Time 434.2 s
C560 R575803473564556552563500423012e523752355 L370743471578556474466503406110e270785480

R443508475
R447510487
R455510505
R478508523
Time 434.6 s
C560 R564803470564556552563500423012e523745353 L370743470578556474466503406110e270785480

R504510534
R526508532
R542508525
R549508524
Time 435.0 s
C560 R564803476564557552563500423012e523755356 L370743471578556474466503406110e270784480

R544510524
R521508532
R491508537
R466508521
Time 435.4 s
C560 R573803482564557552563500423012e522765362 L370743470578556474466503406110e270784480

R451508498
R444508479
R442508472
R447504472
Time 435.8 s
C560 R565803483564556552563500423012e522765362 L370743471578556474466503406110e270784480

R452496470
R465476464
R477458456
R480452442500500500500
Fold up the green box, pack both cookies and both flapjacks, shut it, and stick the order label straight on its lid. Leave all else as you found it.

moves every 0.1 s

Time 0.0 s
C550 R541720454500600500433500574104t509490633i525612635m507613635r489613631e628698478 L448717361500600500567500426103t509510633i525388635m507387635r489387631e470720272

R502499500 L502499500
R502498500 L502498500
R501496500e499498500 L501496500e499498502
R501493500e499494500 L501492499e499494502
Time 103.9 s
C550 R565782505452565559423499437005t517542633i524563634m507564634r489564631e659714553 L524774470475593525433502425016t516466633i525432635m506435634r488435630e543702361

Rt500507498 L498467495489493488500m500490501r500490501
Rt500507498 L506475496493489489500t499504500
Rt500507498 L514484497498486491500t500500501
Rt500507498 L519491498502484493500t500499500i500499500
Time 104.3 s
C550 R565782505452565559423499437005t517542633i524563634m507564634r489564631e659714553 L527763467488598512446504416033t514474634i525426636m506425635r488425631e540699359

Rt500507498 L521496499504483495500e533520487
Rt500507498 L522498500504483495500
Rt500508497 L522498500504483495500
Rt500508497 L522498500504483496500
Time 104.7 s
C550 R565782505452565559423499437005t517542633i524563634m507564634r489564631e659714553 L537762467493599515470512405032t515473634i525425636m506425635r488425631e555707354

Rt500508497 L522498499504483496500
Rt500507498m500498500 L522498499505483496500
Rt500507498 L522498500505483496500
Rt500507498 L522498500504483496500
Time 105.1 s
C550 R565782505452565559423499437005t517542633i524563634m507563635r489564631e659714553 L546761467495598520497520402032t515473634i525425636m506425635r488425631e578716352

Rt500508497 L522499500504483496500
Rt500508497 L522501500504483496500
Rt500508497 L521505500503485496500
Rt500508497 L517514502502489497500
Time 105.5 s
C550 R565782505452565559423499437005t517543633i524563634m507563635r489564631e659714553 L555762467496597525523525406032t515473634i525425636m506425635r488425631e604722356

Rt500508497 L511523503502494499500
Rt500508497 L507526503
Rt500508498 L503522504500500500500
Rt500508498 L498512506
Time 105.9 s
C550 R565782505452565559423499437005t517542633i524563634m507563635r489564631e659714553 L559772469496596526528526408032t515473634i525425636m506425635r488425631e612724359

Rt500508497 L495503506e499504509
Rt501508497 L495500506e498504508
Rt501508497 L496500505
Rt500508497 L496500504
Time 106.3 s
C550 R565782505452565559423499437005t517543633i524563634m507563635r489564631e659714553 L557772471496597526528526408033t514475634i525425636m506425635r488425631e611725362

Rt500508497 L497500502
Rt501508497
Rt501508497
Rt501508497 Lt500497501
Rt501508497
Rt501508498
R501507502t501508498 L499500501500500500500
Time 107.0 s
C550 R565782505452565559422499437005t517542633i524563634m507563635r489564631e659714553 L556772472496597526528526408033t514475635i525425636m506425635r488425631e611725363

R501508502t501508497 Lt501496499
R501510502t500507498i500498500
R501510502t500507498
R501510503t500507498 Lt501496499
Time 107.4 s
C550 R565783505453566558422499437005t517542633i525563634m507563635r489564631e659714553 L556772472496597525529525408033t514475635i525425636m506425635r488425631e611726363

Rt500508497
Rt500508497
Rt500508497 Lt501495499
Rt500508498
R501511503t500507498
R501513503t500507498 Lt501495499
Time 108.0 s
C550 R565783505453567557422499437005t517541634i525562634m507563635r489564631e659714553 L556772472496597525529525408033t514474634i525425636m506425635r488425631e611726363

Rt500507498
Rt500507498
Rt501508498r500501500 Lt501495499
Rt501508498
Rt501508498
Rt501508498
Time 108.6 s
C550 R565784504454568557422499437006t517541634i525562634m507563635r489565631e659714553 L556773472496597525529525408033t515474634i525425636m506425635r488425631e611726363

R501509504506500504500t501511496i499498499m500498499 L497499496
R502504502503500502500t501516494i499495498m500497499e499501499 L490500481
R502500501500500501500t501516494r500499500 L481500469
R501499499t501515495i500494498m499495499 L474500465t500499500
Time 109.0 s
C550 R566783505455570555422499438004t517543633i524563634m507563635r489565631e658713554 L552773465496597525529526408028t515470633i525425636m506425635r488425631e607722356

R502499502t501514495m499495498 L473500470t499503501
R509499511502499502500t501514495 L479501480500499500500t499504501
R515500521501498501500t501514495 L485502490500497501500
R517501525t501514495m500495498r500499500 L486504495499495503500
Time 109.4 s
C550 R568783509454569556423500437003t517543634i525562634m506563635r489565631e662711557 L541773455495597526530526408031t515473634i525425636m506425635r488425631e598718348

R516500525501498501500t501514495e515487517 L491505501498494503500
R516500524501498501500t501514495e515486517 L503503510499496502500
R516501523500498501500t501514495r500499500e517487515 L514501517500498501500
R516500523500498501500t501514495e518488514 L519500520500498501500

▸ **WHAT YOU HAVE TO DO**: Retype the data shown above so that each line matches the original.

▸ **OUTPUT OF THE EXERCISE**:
Time 434.2 s
C560 R575803473564556552563500423012e523752355 L370743471578556474466503406110e270785480

R443508475
R447510487
R455510505
R478508523
Time 434.6 s
C560 R564803470564556552563500423012e523745353 L370743470578556474466503406110e270785480

R504510534
R526508532
R542508525
R549508524
Time 435.0 s
C560 R564803476564557552563500423012e523755356 L370743471578556474466503406110e270784480

R544510524
R521508532
R491508537
R466508521
Time 435.4 s
C560 R573803482564557552563500423012e522765362 L370743470578556474466503406110e270784480

R451508498
R444508479
R442508472
R447504472
Time 435.8 s
C560 R565803483564556552563500423012e522765362 L370743471578556474466503406110e270784480

R452496470
R465476464
R477458456
R480452442500500500500
Fold up the green box, pack both cookies and both flapjacks, shut it, and stick the order label straight on its lid. Leave all else as you found it.

moves every 0.1 s

Time 0.0 s
C550 R541720454500600500433500574104t509490633i525612635m507613635r489613631e628698478 L448717361500600500567500426103t509510633i525388635m507387635r489387631e470720272

R502499500 L502499500
R502498500 L502498500
R501496500e499498500 L501496500e499498502
R501493500e499494500 L501492499e499494502
Time 103.9 s
C550 R565782505452565559423499437005t517542633i524563634m507564634r489564631e659714553 L524774470475593525433502425016t516466633i525432635m506435634r488435630e543702361

Rt500507498 L498467495489493488500m500490501r500490501
Rt500507498 L506475496493489489500t499504500
Rt500507498 L514484497498486491500t500500501
Rt500507498 L519491498502484493500t500499500i500499500
Time 104.3 s
C550 R565782505452565559423499437005t517542633i524563634m507564634r489564631e659714553 L527763467488598512446504416033t514474634i525426636m506425635r488425631e540699359

Rt500507498 L521496499504483495500e533520487
Rt500507498 L522498500504483495500
Rt500508497 L522498500504483495500
Rt500508497 L522498500504483496500
Time 104.7 s
C550 R565782505452565559423499437005t517542633i524563634m507564634r489564631e659714553 L537762467493599515470512405032t515473634i525425636m506425635r488425631e555707354

Rt500508497 L522498499504483496500
Rt500507498m500498500 L522498499505483496500
Rt500507498 L522498500505483496500
Rt500507498 L522498500504483496500
Time 105.1 s
C550 R565782505452565559423499437005t517542633i524563634m507563635r489564631e659714553 L546761467495598520497520402032t515473634i525425636m506425635r488425631e578716352

Rt500508497 L522499500504483496500
Rt500508497 L522501500504483496500
Rt500508497 L521505500503485496500
Rt500508497 L517514502502489497500
Time 105.5 s
C550 R565782505452565559423499437005t517543633i524563634m507563635r489564631e659714553 L555762467496597525523525406032t515473634i525425636m506425635r488425631e604722356

Rt500508497 L511523503502494499500
Rt500508497 L507526503
Rt500508498 L503522504500500500500
Rt500508498 L498512506
Time 105.9 s
C550 R565782505452565559423499437005t517542633i524563634m507563635r489564631e659714553 L559772469496596526528526408032t515473634i525425636m506425635r488425631e612724359

Rt500508497 L495503506e499504509
Rt501508497 L495500506e498504508
Rt501508497 L496500505
Rt500508497 L496500504
Time 106.3 s
C550 R565782505452565559423499437005t517543633i524563634m507563635r489564631e659714553 L557772471496597526528526408033t514475634i525425636m506425635r488425631e611725362

Rt500508497 L497500502
Rt501508497
Rt501508497
Rt501508497 Lt500497501
Rt501508497
Rt501508498
R501507502t501508498 L499500501500500500500
Time 107.0 s
C550 R565782505452565559422499437005t517542633i524563634m507563635r489564631e659714553 L556772472496597526528526408033t514475635i525425636m506425635r488425631e611725363

R501508502t501508497 Lt501496499
R501510502t500507498i500498500
R501510502t500507498
R501510503t500507498 Lt501496499
Time 107.4 s
C550 R565783505453566558422499437005t517542633i525563634m507563635r489564631e659714553 L556772472496597525529525408033t514475635i525425636m506425635r488425631e611726363

Rt500508497
Rt500508497
Rt500508497 Lt501495499
Rt500508498
R501511503t500507498
R501513503t500507498 Lt501495499
Time 108.0 s
C550 R565783505453567557422499437005t517541634i525562634m507563635r489564631e659714553 L556772472496597525529525408033t514474634i525425636m506425635r488425631e611726363

Rt500507498
Rt500507498
Rt501508498r500501500 Lt501495499
Rt501508498
Rt501508498
Rt501508498
Time 108.6 s
C550 R565784504454568557422499437006t517541634i525562634m507563635r489565631e659714553 L556773472496597525529525408033t515474634i525425636m506425635r488425631e611726363

R501509504506500504500t501511496i499498499m500498499 L497499496
R502504502503500502500t501516494i499495498m500497499e499501499 L490500481
R502500501500500501500t501516494r500499500 L481500469
R501499499t501515495i500494498m499495499 L474500465t500499500
Time 109.0 s
C550 R566783505455570555422499438004t517543633i524563634m507563635r489565631e658713554 L552773465496597525529526408028t515470633i525425636m506425635r488425631e607722356

R502499502t501514495m499495498 L473500470t499503501
R509499511502499502500t501514495 L479501480500499500500t499504501
R515500521501498501500t501514495 L485502490500497501500
R517501525t501514495m500495498r500499500 L486504495499495503500
Time 109.4 s
C550 R568783509454569556423500437003t517543634i525562634m506563635r489565631e662711557 L541773455495597526530526408031t515473634i525425636m506425635r488425631e598718348

R516500525501498501500t501514495e515487517 L491505501498494503500
R516500524501498501500t501514495e515486517 L503503510499496502500
R516501523500498501500t501514495r500499500e517487515 L514501517500498501500
R516500523500498501500t501514495e518488514 L519500520500498501500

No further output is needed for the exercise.